Risk 4: Overprivileged Function Permissions and Roles
Supervising function permissions and job role is one of the most overwhelming security tasks companies are facing when moving applications to the cloud. It is quite common to see administrator cut corners and apply a “wildcard” (catch-all) authorization model.

Risk 5: Inadequate Function Monitoring and Logging
Most of the cloud organization arrange extremely capable logging services, these logs are not always capable for the purpose of providing a full proof security event audit trail at the application layer.

Risk 6: Insecure Third-Party Dependencies
While the problem of insecure third-party libraries is not explicit to serverless, being able to identify malicious packages is more difficult in serverless environments given the lack of ability to apply network and behavioral security controls.

Risk 7: Insecure Application Secrets Storage
One of the most frequently recurring mistakes related to application secrets storage, is to simply store these secrets in a plain text config file that is a part of the software project. Another common mistake is to store these secrets in plain text, as environment variables.

Risk 8: Denial-of-Service and Financial Resource Exhaustion
Serverless architectures bring the guarantee of automated versatility and high accessibility; in any case, as with any other kind of application, it is basic to apply best practices and good framework in order to stay away from bottlenecks.
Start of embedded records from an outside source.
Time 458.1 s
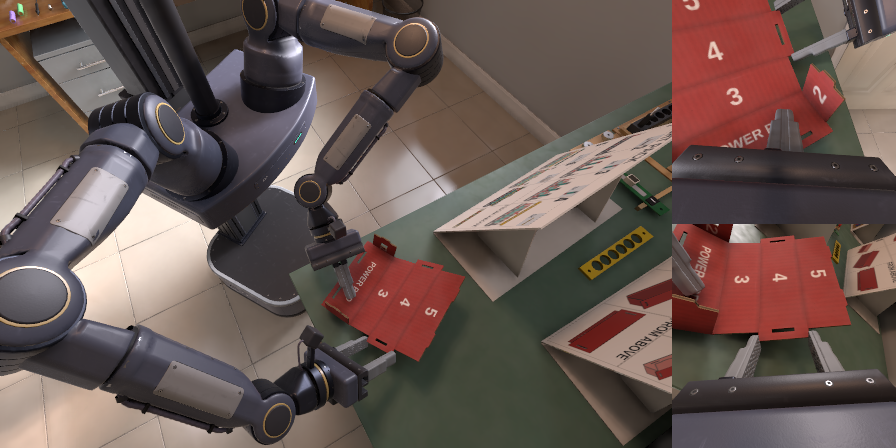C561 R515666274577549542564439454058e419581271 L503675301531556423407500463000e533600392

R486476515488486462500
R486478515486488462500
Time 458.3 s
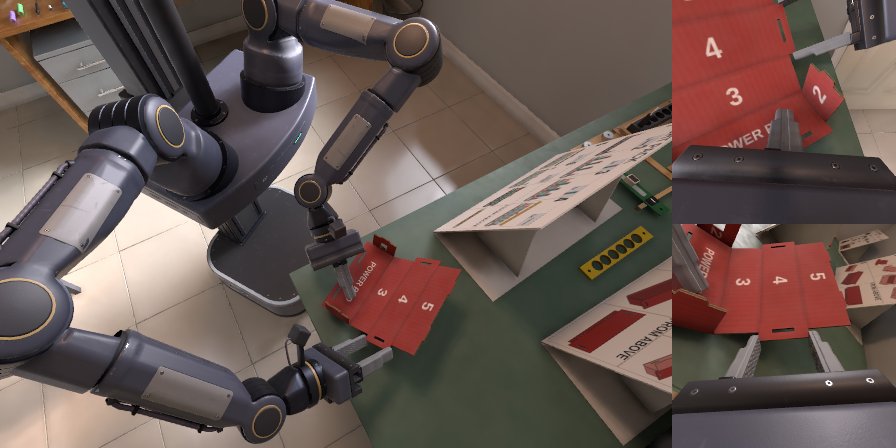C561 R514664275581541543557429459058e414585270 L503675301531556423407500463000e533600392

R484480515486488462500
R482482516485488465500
Risk 9: Serverless Business Logic Manipulation
Business rational manipulation is a typical issue in numerous kinds of programming. Still, serverless applications are one of a kind, as they are made to follow the microservices framework and contain various functions put together to form the overall logic. Without proper authorization, hackers may be able to crack with the intended logic.

Risk 10: Improper Exception Handling and Verbose Error Messages
Line-by-line troubleshooting options for serverless-based applications are very few (and more difficult) when compared with troubleshooting capabilities for normal applications. Thus, programmers most of time adopt the use of verbose error messages, which may release sensitive data.
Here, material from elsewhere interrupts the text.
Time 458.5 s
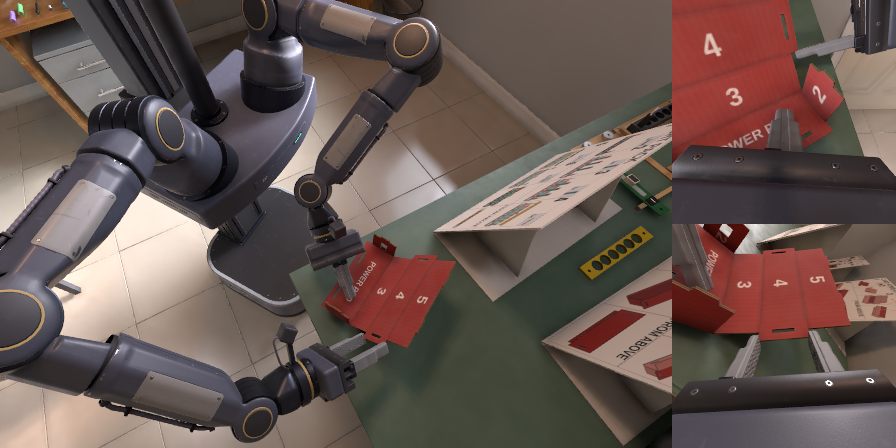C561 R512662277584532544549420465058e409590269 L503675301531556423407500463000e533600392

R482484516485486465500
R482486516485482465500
Risk 11: Legacy/Unused Functions & Cloud Resources
Over time, serverless application and related cloud assets may become outdated and may be decommissioned. The explanation behind pruning obsolete components is to diminish unnecessary costs and take out avoidable risks. Old serverless application components may incorporate deprecated serverless function versions, unused cloud resources, unnecessary event sources, unused roles or identities, and unused dependencies.

Risk 12: Cross-Execution Data Persistency
Serverless frameworks offer application developers local disk storage, environment variables, and memory to complete their tasks. To make serverless platforms effective in handling new invocations, cloud providers might reuse the execution environment for subsequent invocations. If the serverless execution environment is reused for subsequent invocations, belonging to different users or sessions, it is possible that sensitive data will be left behind and might be exposed.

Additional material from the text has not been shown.